In the yogurt Lazor makes for himself (whole-milk, of course; I have yet to meet a yogurt producer who likes anything less), I sampled the full range of flavors in Butterworks milk, from herbal to slightly pungent. The long pasteurization required for all commercial yogurt erases many but not all of the herbal and floral grass flavors, and not the pure, sweet flavor of Butterworks milk. The yogurt he spooned out of a big mason jar for me to try was straw-colored, with the texture and richness of soft sour cream. "This," Lazor said, taking a spoonful for himself, "is sort of divine."

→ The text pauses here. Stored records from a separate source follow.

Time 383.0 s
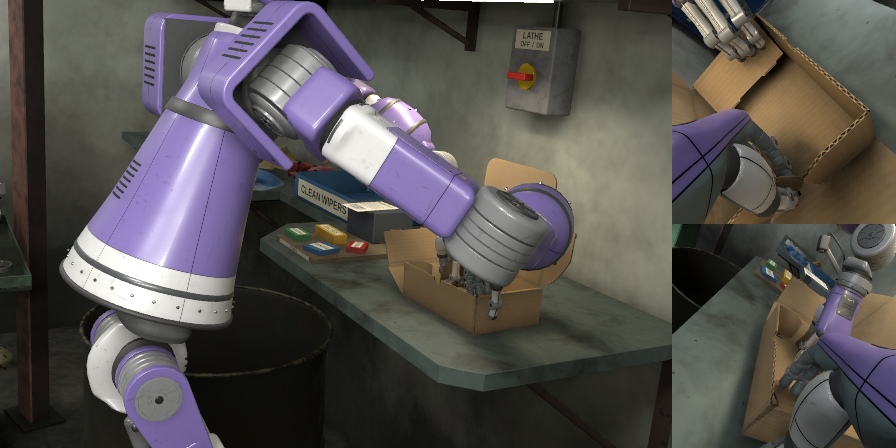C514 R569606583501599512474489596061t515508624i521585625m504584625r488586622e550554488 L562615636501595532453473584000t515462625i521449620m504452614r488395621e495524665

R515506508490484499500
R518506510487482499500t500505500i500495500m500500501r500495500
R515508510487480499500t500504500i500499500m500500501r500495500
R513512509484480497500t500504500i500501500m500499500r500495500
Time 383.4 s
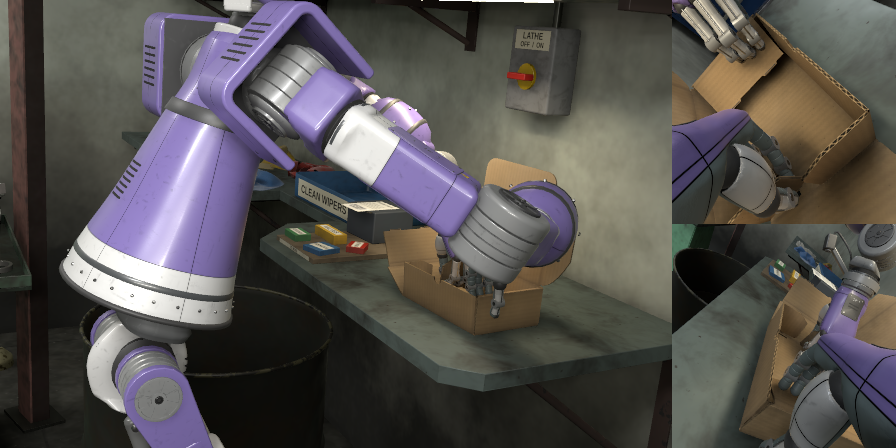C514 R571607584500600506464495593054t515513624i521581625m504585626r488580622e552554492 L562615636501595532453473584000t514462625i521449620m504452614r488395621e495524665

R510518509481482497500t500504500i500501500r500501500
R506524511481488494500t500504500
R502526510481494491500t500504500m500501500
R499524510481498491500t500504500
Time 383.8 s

I was already sold. The Butterworks Farm yogurt I regularly demolish—nonfat, which is almost the only kind I find in Boston stores, and is 80 percent of what Butterworks makes—is a thing of delicate beauty. It breaks into miniature canyons and bluffs, like junket. What Lazor calls a "tender set" results from the absence of the jelling agents that other manufacturers use—chiefly pectin (found in fruits and used in jams) and starch. The flavor is lightly sour, with none of the harsh vinegar sting of many unflavored yogurts. It's just tart enough to be refreshing.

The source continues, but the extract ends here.